PH Newby's 10th novel, Something to Answer For, was set in Egypt in the aftermath of the Second World War. "It was 1956 and he was in Port Said," ran the snappy synopsis on a stark, red and orange-lettered cover. "About these two facts he was reasonably certain but a murderous attack left him certain about little else – maybe just the conviction that the British usually did the right thing and that to be a crook a man must assume the society he lived in was honest." The judges, including Frank Kermode and Stephen Spender, placed it at the top of a shortlist of Nicholas Mosley, Barry England, Iris Murdoch, Muriel Spark and G M Williams.

When the Booker was established 40 years ago, it was intended to be an English equivalent of the Prix Goncourt. It would "encourage the wider reading of the very best in fiction across the UK and the Commonwealth," says its current administrator, Ion Trewin.

It largely succeeded.
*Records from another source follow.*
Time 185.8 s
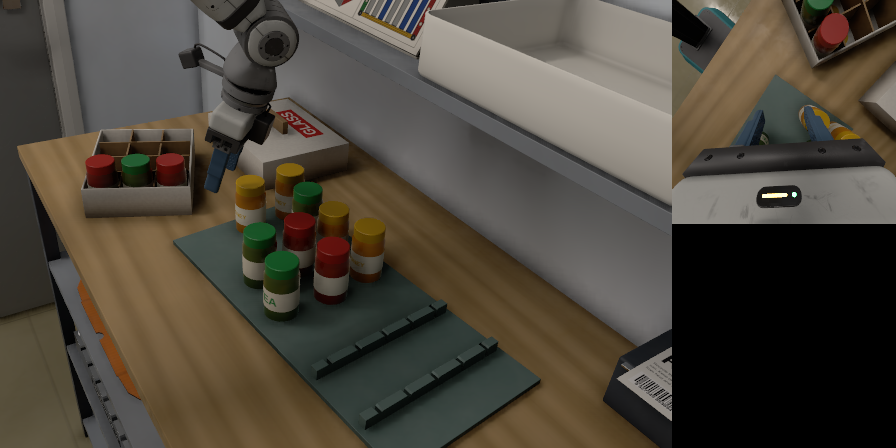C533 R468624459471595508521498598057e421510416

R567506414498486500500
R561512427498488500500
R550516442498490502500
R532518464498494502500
As the prize celebrates its 40th year with a publicly voted "Best of the Bookers", a winner can be sure of a fillip to sales and a lasting reputation. Last year's winner, Anne Enright, had sold a few thousand copies of The Gathering in the months leading up to the prize. When she won it, the book leapt into the bestseller chart and her publisher rushed out another 100,000.
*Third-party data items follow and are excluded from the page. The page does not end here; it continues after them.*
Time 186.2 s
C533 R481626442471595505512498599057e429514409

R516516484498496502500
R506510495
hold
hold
For Newby, however, the Booker was not such a life-changing experience. Born in 1918 in Crowborough, Sussex, he was a grammar school-educated boy who joined the Medical Corps in 1939 and fought as a private in France. His unit was one of the last to be evacuated; he was sent on to serve in the Egyptian desert until he was released from duty in 1942.

Egypt became a recurring theme in his books, from Something to Answer For to his 1979 non-fiction book, Egypt Story. He taught English Literature at Fouad 1st University in Cairo until the war ended, but when his first novel, A Journey Into the Interior, was published in 1946, he returned to England to write.
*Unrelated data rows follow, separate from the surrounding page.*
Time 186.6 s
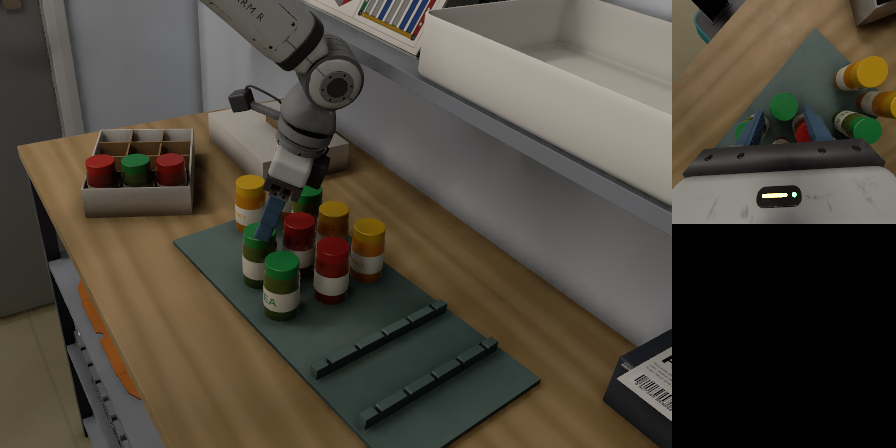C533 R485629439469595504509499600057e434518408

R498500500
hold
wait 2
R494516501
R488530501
Success came quickly: that same year, he won the Atlantic Award for literature and, in 1948, he scooped the second Somerset Maugham Award.

Early book covers show the smiling young author in a tweed suit; later ones depict a serious, dark-eyed man with steel-grey hair and a determined set to the mouth. At the BBC, he was known as formidable, but fair. The writer Philip French recalled how, as head of the Third Programme in 1961, Newby allowed a controversial interview with Norman Mailer to run – but only after making all the station's producers vote on whether it was acceptable listening.